Sick - or Infected?
for the week of 12/10/98
Many aquarists assume sickness and infection are all interchangeable terms and go on to treat every fish that has torn fins, cloudy eyes, or abnormal swimming behavior with antibiotics or other medicine. This course of action is often unsuccessful or even counter-productive.
"Sickness" is a rather broad term, simply used to state that something is affecting the fish's well-being. This could be a parasite, bacteria, or other infective agent, but it could also be a water quality or temperature problem, organ failure, or even the aggression of a tankmate. For example, a "sick" goldfish might be swimming at the top of the tank because...
- it has gill flukes
- it's gills have been damaged
- there are high ammonia or nitrite levels in the water
- there is little dissolved oxygen in the water
- the temperature is too high
- another fish chases it whenever it comes down
Adding medication might be of value in some of these situations, but would be useless or could even worsen the others.

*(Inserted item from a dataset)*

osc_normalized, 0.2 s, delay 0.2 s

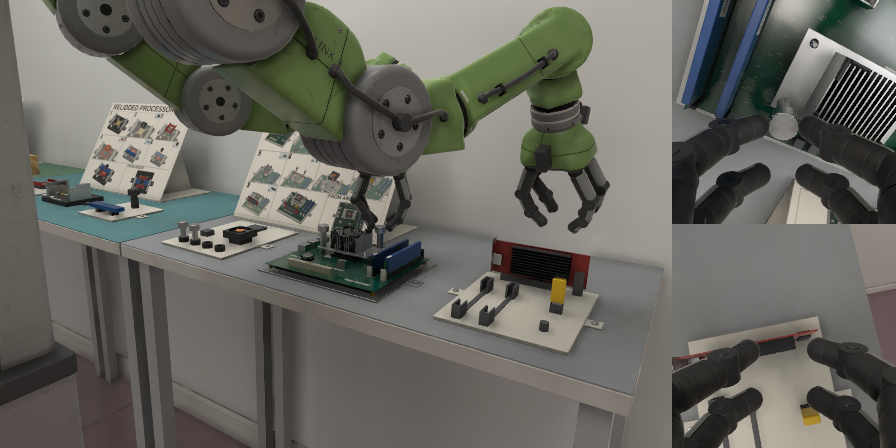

Infection is a much more precise term, referring to sickness that is caused by parasites, bacteria or some other organism that has taken up residence in or on the fish. Of the above six examples, only the first (gill flukes) is an example of an infection. Other examples are:
- White Spot Disease (Ich)
- Bacterial Fin Rot (Columnaris)
- White Cotton Disease (True Fungus)
- Viral Cauliflower Disease (Lymphocystus)
Medication would very likely help a fish with any of the first three infections (viral infections are virtually untreatable), but even then, care must be taken that the medication match the type of disease involved. All four of the above might be commonly described as "white spots" on the fish, even though they are caused by parasites, bacteria, fungus and virus respectively.
"Tip of the week" appeared regularly in 1999 and 2000.